The bill does a number of good things:
It keeps our school finance formula (the mechanics of distributing funds) sound while fixing the four equity issues targeted in the Gannon decision,
It provides more than $500 million in additional school funding above the increases schools received this year under the 2017 school finance bill (SB 19),
It fixes the transportation formula and increases the multiplier under that formula to provide additional transportation funding,
It creates a new mental health pilot program creating partnerships between schools and community mental health centers to better deal with children in crisis – a program we hope will be found to be successful and then replicated across the state.

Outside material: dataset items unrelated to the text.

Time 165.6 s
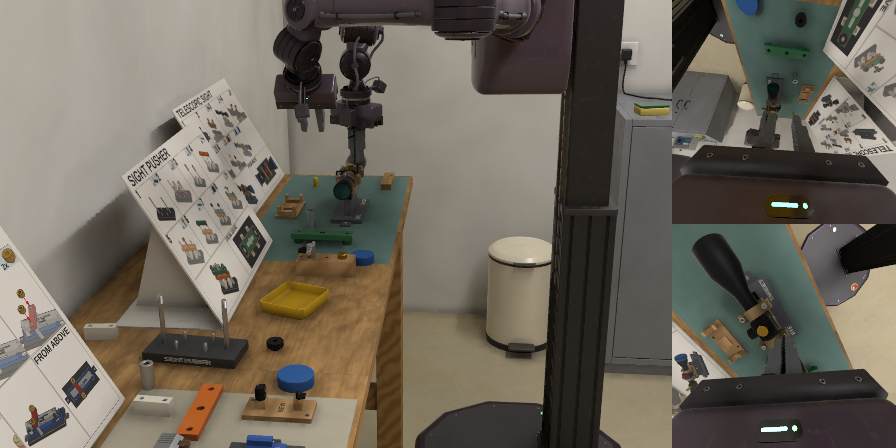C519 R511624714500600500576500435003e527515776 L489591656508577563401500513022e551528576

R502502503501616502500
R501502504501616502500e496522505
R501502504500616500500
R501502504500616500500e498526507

Like others, we believe that there is a chance the Court will find the adequacy level in this bill lacking. It is slightly below the State Board’s request and it is certainly significantly below the recommendations in the new cost study (a study, by the way, ordered by the conservatives in an effort to prove that schools already were adequately funded). We continue to believe that schools need more funding to make up for years of frozen funding and many rounds of funding cuts.
We found this year that we had strong support in the House to move a good bill but the same level of support was not there in the Senate. We believed that the funding level in Sub SB 423 could garner enough support in the Senate to pass and were equally certain that higher funding would jeopardize the passage of the bill in the Senate.
We were also very much aware of the deadlines for response to the Court. The Court, in their ruling, specified very tight timelines for consideration of the Legislature’s response to Gannon.
- Concurrent briefs are due on April 30,
- Response briefs are due on May 10,
- Oral arguments will be conducted on May 22, and
- The Court’s decision will be communicated by June 30.
Attorney General Derek Schmidt had asked the Legislature to have the bill done by March 1. When earlier this week it appeared that Senators Wagle and Denning were intent on ignoring the Court deadline, AG Schmidt sent a letter to Legislative leadership in both chambers imploring them to pass a bill by April 7 to give his office time to write their briefs.
Waiting was no longer an option. A bill needed to be passed or the Court would have no option but to announce that schools would not open in August. It was time to get something out and we wanted that something to represent a good faith effort by the Legislature. We certainly believe that Sub SB 423 has a chance of not being accepted as adequate by the Court. We remain firmly convinced that the plan originally passed by the Senate would result in a closure order.
We still may face that order. We still may face a special legislative session in July after the ruling. But waiting longer because either “this Legislator” wants to defy the Court and “that Legislator” believes more money is needed was not likely to result in an ability to move the legal process along.
We anxiously await the oral arguments and the Court’s decision. We really believe that, for the sake of the students we serve and for the school employees we represent, this was the time to move forward. We shared that position with others in the education community including school districts, the Kansas Association of School Boards, United School Administrators, and many parent organizations. We are proud of our efforts in support of our schools, our members, our students and their parents.